– Кто знает, быть может, несмотря на скупость твоего хваленого солнца, лет через 100 человеческий ум найдет средство превратить полюс в благодатный юг с роскошной растительностью…
– Не очень желал бы я попасть в такой чахоточный юг.
– А я бы с наслаждением, и всякую бы минуту говорила себе: всё это сделано не случайной игрой природы, а усилием великого человеческого ума.
– Который, надо договорить, человек получил от Бога… Но знаешь что: ты в своем утверждении о бессилии религии очень отстала от жизни. У нас в России, вечно, в смысле идеи, живущей на задворках, сидящей где-то в лакейской, принято третировать религию. Если просмотришь ходовую русскую литературу, то удивишься, как усиленно избегались до самого последнего времени всякие религиозные вопросы.

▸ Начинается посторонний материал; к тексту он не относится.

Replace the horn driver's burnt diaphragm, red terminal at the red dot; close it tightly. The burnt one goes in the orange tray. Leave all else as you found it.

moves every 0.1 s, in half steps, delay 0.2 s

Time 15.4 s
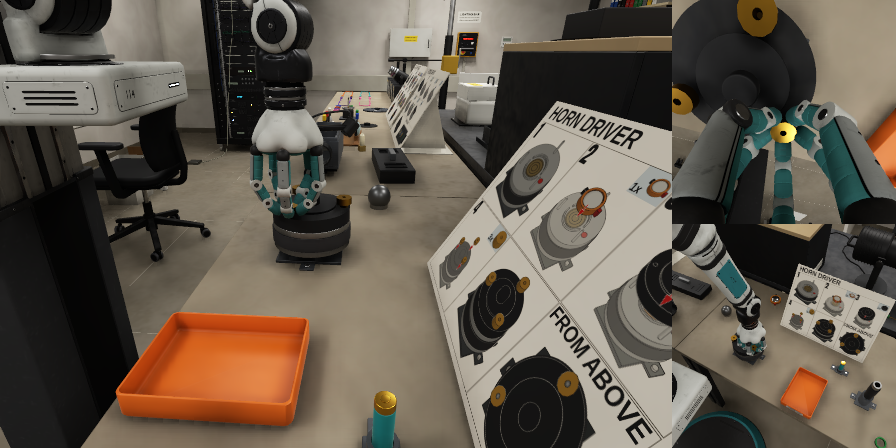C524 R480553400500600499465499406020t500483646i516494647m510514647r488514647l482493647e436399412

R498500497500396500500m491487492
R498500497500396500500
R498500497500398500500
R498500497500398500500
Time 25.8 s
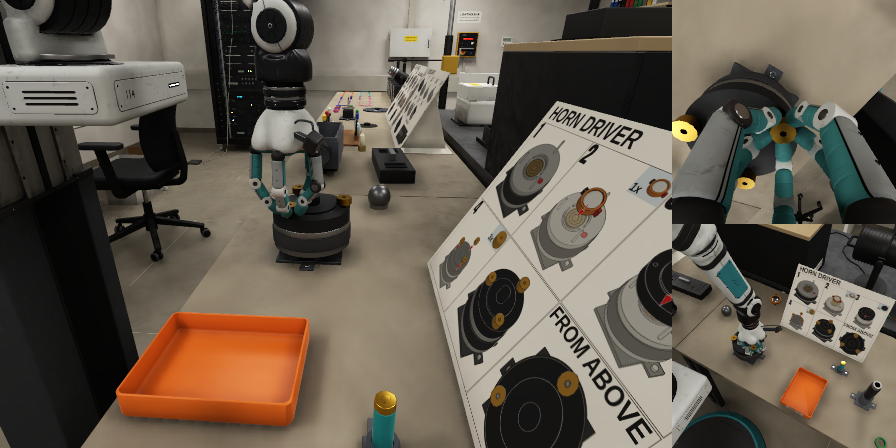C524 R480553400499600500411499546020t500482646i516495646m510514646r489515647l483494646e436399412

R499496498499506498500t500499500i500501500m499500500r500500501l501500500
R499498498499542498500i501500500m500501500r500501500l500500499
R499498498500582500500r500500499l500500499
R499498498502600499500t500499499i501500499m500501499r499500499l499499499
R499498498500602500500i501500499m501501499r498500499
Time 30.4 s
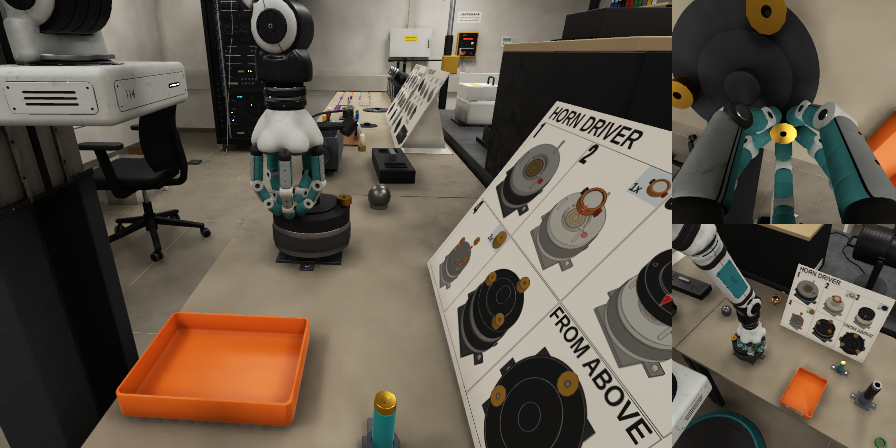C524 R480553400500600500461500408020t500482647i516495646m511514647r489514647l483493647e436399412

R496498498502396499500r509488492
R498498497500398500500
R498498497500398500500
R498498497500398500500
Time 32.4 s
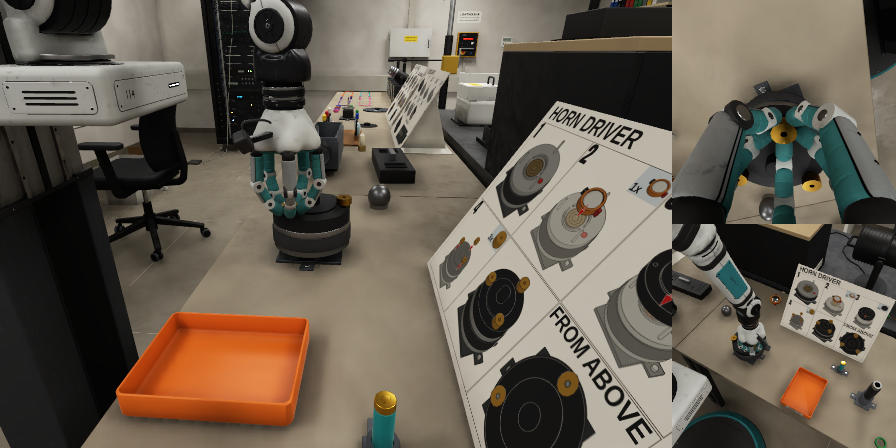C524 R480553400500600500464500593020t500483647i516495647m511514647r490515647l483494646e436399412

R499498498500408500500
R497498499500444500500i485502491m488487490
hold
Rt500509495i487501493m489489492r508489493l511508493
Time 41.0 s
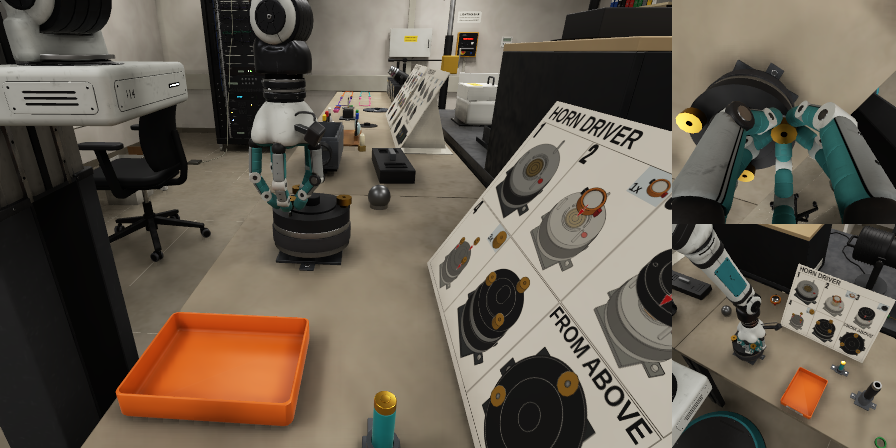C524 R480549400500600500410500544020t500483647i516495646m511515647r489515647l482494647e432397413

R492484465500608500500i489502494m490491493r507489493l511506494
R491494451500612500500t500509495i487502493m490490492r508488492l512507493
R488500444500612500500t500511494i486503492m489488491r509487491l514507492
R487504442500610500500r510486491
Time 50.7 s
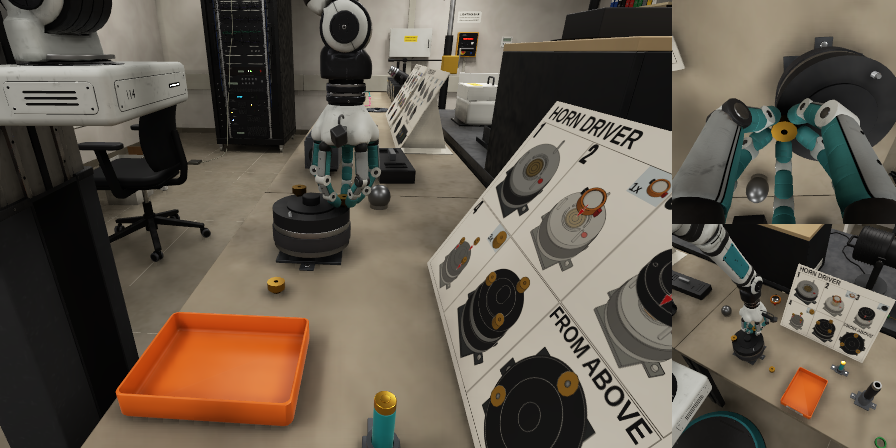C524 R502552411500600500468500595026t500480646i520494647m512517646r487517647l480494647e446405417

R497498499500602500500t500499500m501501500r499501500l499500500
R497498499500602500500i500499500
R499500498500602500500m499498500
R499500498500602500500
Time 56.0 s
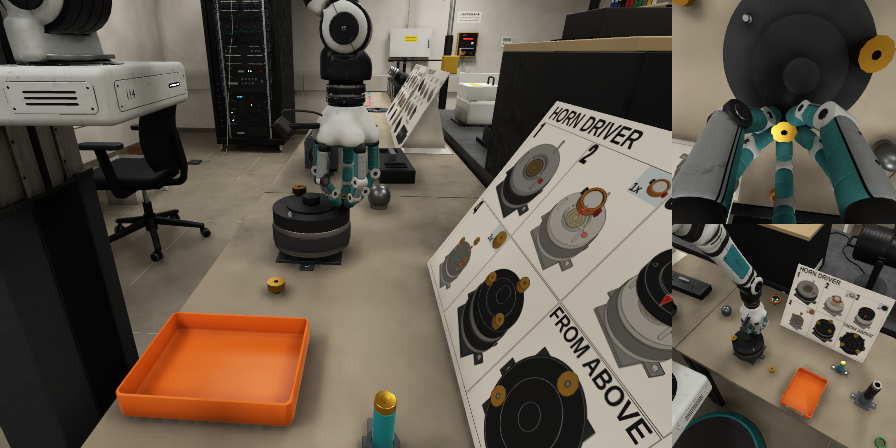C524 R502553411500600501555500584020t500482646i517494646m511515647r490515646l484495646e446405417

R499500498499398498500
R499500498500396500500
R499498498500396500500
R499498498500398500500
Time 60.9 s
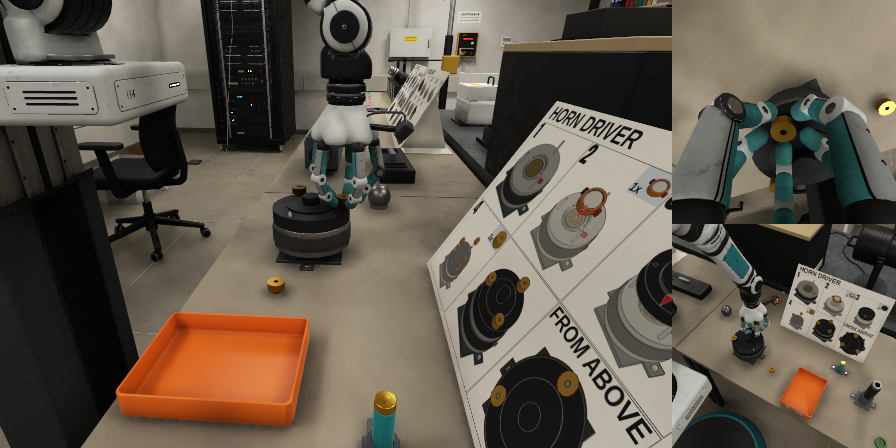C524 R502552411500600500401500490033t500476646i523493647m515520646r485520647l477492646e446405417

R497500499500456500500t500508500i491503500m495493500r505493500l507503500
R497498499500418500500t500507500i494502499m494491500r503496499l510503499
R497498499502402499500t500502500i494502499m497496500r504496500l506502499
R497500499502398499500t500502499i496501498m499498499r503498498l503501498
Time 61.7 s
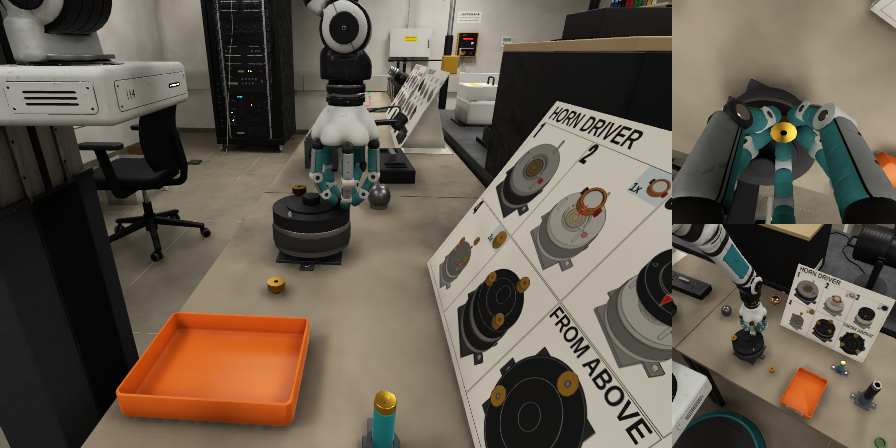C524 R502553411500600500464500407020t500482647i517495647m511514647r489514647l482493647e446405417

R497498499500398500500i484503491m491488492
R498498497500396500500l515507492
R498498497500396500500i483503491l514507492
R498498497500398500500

И на меня это производит такое впечатление, как если бы, описывая людей, брали исключительно лиц одноруких: религиозный инстинкт настолько свойствен человеку, что совершенно не касаться, описывая жизнь людей, этого инстинкта, прямо нелепо. На Западе это не так. Ты вот изумляешься, как я, при моей любви к жизни и к ее радостям, интересуюсь христианством. А вот, например, в Америке молодежь состоятельных классов на своих загородных увеселительных экскурсиях распевает на скалах какого-нибудь пустынного залива псалмы. И это вовсе не отвлеченные люди, готовящиеся стать пасторами. Это жизнерадостные, практичные, созданные для житейских побед истые дети предприимчивых янки. И в Америке, и по всей Европе действуют многочисленные «союзы христианской молодежи», которые имеют громадные капиталы, дома, оказывают нравственную поддержку неисчислимому множеству молодых людей, окруженных опасностями крупных центров, и все они объединены в мировой союз… И я не думаю, чтобы какая-нибудь образованная американка решилась, как ты, утверждать, что христианство отжило… Я скажу иначе: отжила и не имеет будущности та группа людей, которая думает обойтись без христианства.
– Посмотрим…
– Мы уже это видим!
По лицу молодого человека скользнула тень того недовольства, которое испытывает всякий собеседник, когда он видит, что весь пыл его убеждений не трогает чужую душу.
– Это мы, русские, – заговорил он, – так равнодушны к вере. Мы, на Руси святой. У нас человек образованный стыдится веры. Область веры у нас не находит места даже в литературе! Как будто можно написать полную картину жизни, ни слова не говоря о религии. Без любовных сцен у нас не встретишь ни одного романа. А вот о том, каковы религиозные убеждения героев, авторы не считают нужным и обмолвиться. Почему же иначе смотрят на дело писатели «безбожного» Запада? В одной французской литературе я постоянно натыкаюсь на глубоко затрагиваемые религиозные вопросы. У Буржэ: Le disciple и Un divorce – и этот милый тип старого француза, погрузившегося в Риме в христианские воспоминания в Cosmopolis. Какие проникновенные строки новоявленный обаятельный талант, скрывавшийся под псевдонимом Pierre de Coulevain, посвящает в этом дивном, над которым ахают в восторге все читающие, Sur la branche, будущей жизни и вообще мистическим основам жизни? А La maison du pêche известной модной писательницы, где дана такая поразительная, с первой до последней страницы, картина религиозной жизни молодого ревностного католика, который из-за аскетических своих убеждений разбивает счастье своей жизни и гибнет для земли! Автор не сочувствует, видимо, своему герою. Но с каким громадным знанием описана интимная внутренняя жизнь, и вот уж где эту сторону жизни он не обходит молчанием. А потрясающий роман Le plus Fort (Claude Ferval), где Христос побеждает в душе роковую страсть нескольких лет молодого богатого человека, одаренного всем, что нужно для счастья, и находящего, однако, счастье только у ног Христа, в иноческом отречении… Там, в Европе, стараются понять, проникнуть в душу верующих… А мы только глумимся над ней с высоты нашего невежества и нашей косности.